King-Lu cried with sharp pain and curled on the pavement, and kneeling next to him, Cookie felt something very rare - his blood boiling inside him with anger.
“What are you doing?” he yelled at the driver, who stopped the carriage across the road and looked genuinely scared.
“I… I…” the driver tried to say, but then a soft, white and very clean hand appeared in the carriage window.
“Hurry up!” an annoyed male voice said from the inside. “Forget them, I don’t want to be late!”
“How could you!..” Cookie wasn’t quite able to find the words. “His leg’s probably broken, he’s in pain! And you don’t care?!”
The hand disappeared in the window just to appear again in a second and throw a couple of coins on the pavement.
“Take it and stop complaining, beggar! Henry, whip up!” and the driver urged the horse.
“Are you alright?” Cookie asked in a cloud of dust from under the hoofs.
King-Lu groaned, “I think… urgh… you are right about my leg, Cookie.”
A boy came to them, shyly holding out his hand with the coins.
"Take your money, mister."
“I don’t need his!..” Cookie snapped, then took a breath and said with his usual more sad than calm intonation, “You can take it.”
“You’ll need it for a doctor,” the boy said weightily and pressed the coins into Cookie’s palm. He still felt so mad he thought the copper would melt in his hand.
“Alright, let’s do it this way: you’ll help us with the vegetables,” - which were scattered all over the pavement - “and I’ll give you the money for that, okay?”
The boy nodded.
“And…” Cookie sighed, “do you know where we can find a doctor?”
“Julie doesn’t like staying for the night,” King-Lu carried on with arguing. “She’s afraid of our guests.”
“There are no sailors today, and I hope there won’t be any until the end of the week,” Cookie waved the argument away. “Please.

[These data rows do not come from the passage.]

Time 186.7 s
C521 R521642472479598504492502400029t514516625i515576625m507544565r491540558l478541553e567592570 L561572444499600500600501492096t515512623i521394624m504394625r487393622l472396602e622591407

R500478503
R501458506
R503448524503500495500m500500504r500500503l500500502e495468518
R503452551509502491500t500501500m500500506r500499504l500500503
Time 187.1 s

Stay in bed. For two days, at least.”
King-Lu frowned.
“I’m still mad at myself for not stopping sooner.”
“You couldn’t see the carriage, it was too fast.”

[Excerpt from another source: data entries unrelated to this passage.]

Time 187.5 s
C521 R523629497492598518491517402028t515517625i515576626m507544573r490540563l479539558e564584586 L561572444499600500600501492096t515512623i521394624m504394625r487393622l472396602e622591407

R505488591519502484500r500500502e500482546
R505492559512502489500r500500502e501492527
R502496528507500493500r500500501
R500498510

“No, I mean… that day in the forest. I should’ve understood sooner that your wound was serious.”
Cookie looked at him with his big deep eyes.
“And then you carried me for miles. And let me rest for enough time, though we had to leave for California so no one could find us.” He paused and squinted, "Haven't we talked about it already?"

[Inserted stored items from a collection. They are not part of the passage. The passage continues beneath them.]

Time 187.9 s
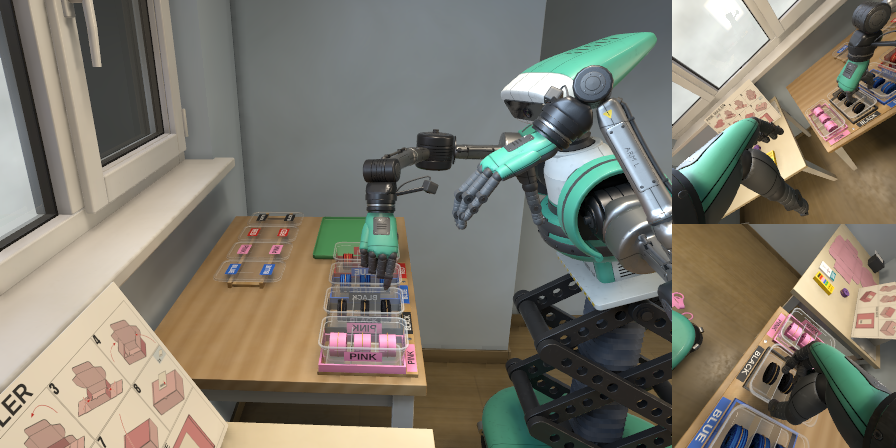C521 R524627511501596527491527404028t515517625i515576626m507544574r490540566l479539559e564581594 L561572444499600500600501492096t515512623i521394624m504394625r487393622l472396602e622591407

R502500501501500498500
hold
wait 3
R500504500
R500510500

"Maybe," King-Lu replied slowly, then smirked, "I think I'll need a nurse for the evening."
Cookie huffed warmly and left the bedroom only to come back with a tea tray and his new recipe book. He settled comfortably on his side of their bed and started making notes on the margins while King-Lu was sipping his tea.
In a while, the day came to its end, and they fell asleep, feeling nothing more than warmth and comfort (and not a bit of anger, however righteous it was).